His four years in Brussels from 1973 to 1976 as Ireland's first member of the Commission of the European Economic Community, later to become the European Union, opened up a wider vista than Irish politics. When the Fine Gael-Labour coalition refused to appoint him for a second term, he considered pursuing a new career in the European Parliament, where he would almost certainly have become leader of the Fianna Fáil group.

But this door and all others were shut when he responded to the urgent appeal from the then Fianna Fáil leader, Jack Lynch, to assume the presidency. It meant a "life sentence" he would sometimes say, only half jokingly, but he took his constitutional responsibilities seriously and carried out his presidential duties faithfully.

Inevitably, his low-key style suffered in comparison with that of his younger successors, Mary Robinson and Mary McAleese, but even they were to find that the Constitution discouraged any enlarged role for a president free of government control.

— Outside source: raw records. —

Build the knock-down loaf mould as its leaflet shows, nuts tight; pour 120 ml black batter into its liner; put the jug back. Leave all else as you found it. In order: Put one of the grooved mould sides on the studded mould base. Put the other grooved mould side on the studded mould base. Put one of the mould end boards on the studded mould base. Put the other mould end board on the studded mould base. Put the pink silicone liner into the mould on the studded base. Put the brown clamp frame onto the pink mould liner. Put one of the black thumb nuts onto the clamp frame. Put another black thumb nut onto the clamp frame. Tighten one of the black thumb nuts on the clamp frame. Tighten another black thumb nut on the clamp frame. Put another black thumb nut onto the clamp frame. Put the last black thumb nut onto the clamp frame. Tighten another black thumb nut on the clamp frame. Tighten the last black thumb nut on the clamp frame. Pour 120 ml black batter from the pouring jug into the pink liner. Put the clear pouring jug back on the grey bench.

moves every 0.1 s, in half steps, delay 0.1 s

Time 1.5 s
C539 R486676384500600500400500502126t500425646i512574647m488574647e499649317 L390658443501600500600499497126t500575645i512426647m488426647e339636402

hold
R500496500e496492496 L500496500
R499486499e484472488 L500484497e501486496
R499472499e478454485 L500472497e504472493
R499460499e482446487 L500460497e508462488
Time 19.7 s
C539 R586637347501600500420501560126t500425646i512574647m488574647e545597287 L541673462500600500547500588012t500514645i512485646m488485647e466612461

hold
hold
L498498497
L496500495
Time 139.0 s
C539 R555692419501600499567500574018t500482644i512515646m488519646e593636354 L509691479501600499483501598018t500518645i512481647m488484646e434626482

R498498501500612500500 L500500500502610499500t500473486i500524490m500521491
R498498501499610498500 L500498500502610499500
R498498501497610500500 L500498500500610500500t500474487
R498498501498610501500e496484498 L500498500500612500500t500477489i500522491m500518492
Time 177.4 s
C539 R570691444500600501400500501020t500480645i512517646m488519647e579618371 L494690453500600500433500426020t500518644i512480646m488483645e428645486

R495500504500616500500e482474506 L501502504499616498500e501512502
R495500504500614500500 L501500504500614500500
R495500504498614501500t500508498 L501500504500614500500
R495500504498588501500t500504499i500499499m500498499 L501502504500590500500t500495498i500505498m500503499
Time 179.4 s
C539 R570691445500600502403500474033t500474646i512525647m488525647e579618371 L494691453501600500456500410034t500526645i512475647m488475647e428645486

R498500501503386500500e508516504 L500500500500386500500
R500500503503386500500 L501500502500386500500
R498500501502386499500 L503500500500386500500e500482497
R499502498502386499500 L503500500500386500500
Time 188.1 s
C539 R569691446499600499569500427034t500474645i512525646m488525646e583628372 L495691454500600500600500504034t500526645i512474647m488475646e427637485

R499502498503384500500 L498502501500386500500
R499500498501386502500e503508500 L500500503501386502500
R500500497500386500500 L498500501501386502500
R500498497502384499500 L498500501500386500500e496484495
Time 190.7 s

Patrick Hillery was born on May 2nd, 1923, at Miltown Malbay, Co Clare.

His father Michael Hillery was a popular doctor in the largely rural area and treated wounded IRA members during the War of Independence. The family home was burned by the Black and Tans.

Patrick Hillery was to retain strong nationalist feelings during his own political career and was not averse to displaying them on selected occasions as minister for foreign affairs when dealing with Northern Ireland.

He received his secondary education at Rockwell College, Co Tipperary, where he played on the senior rugby team. Golf and swimming were to become two of his favourite relaxations.

At UCD he obtained a BSc in 1943. Four years later he obtained first-class honours in his medical examinations and did postgraduate work in Canada and Switzerland.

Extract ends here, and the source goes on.